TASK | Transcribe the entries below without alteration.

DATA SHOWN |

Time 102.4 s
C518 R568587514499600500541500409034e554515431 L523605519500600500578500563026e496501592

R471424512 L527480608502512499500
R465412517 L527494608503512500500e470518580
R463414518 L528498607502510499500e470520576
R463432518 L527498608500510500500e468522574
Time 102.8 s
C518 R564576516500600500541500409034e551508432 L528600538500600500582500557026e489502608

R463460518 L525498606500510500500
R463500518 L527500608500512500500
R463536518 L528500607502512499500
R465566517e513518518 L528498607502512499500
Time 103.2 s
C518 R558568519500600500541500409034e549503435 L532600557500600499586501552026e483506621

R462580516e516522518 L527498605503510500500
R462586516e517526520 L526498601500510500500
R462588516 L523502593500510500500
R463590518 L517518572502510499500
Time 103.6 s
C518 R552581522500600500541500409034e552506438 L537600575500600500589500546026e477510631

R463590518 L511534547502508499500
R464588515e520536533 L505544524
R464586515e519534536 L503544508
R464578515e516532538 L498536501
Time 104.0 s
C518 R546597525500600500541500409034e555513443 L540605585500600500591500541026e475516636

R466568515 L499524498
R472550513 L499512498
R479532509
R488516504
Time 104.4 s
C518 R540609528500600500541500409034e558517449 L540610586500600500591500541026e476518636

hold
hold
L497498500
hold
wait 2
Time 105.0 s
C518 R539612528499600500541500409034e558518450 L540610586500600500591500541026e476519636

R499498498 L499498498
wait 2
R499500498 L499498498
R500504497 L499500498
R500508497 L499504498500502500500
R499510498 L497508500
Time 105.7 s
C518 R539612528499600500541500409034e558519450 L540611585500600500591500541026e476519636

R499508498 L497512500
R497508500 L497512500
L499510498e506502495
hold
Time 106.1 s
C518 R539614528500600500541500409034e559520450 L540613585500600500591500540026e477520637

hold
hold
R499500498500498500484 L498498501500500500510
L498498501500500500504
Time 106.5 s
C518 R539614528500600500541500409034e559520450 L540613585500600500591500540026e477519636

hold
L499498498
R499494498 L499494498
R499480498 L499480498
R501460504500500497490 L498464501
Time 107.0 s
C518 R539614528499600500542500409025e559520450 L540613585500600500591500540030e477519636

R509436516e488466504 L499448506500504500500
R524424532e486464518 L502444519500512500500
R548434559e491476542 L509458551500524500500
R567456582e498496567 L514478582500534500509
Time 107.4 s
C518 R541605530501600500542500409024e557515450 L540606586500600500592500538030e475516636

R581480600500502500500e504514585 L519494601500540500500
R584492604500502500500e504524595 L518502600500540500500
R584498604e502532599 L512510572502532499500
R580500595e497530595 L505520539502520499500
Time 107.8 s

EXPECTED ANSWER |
Time 102.4 s
C518 R568587514499600500541500409034e554515431 L523605519500600500578500563026e496501592

R471424512 L527480608502512499500
R465412517 L527494608503512500500e470518580
R463414518 L528498607502510499500e470520576
R463432518 L527498608500510500500e468522574
Time 102.8 s
C518 R564576516500600500541500409034e551508432 L528600538500600500582500557026e489502608

R463460518 L525498606500510500500
R463500518 L527500608500512500500
R463536518 L528500607502512499500
R465566517e513518518 L528498607502512499500
Time 103.2 s
C518 R558568519500600500541500409034e549503435 L532600557500600499586501552026e483506621

R462580516e516522518 L527498605503510500500
R462586516e517526520 L526498601500510500500
R462588516 L523502593500510500500
R463590518 L517518572502510499500
Time 103.6 s
C518 R552581522500600500541500409034e552506438 L537600575500600500589500546026e477510631

R463590518 L511534547502508499500
R464588515e520536533 L505544524
R464586515e519534536 L503544508
R464578515e516532538 L498536501
Time 104.0 s
C518 R546597525500600500541500409034e555513443 L540605585500600500591500541026e475516636

R466568515 L499524498
R472550513 L499512498
R479532509
R488516504
Time 104.4 s
C518 R540609528500600500541500409034e558517449 L540610586500600500591500541026e476518636

hold
hold
L497498500
hold
wait 2
Time 105.0 s
C518 R539612528499600500541500409034e558518450 L540610586500600500591500541026e476519636

R499498498 L499498498
wait 2
R499500498 L499498498
R500504497 L499500498
R500508497 L499504498500502500500
R499510498 L497508500
Time 105.7 s
C518 R539612528499600500541500409034e558519450 L540611585500600500591500541026e476519636

R499508498 L497512500
R497508500 L497512500
L499510498e506502495
hold
Time 106.1 s
C518 R539614528500600500541500409034e559520450 L540613585500600500591500540026e477520637

hold
hold
R499500498500498500484 L498498501500500500510
L498498501500500500504
Time 106.5 s
C518 R539614528500600500541500409034e559520450 L540613585500600500591500540026e477519636

hold
L499498498
R499494498 L499494498
R499480498 L499480498
R501460504500500497490 L498464501
Time 107.0 s
C518 R539614528499600500542500409025e559520450 L540613585500600500591500540030e477519636

R509436516e488466504 L499448506500504500500
R524424532e486464518 L502444519500512500500
R548434559e491476542 L509458551500524500500
R567456582e498496567 L514478582500534500509
Time 107.4 s
C518 R541605530501600500542500409024e557515450 L540606586500600500592500538030e475516636

R581480600500502500500e504514585 L519494601500540500500
R584492604500502500500e504524595 L518502600500540500500
R584498604e502532599 L512510572502532499500
R580500595e497530595 L505520539502520499500
Time 107.8 s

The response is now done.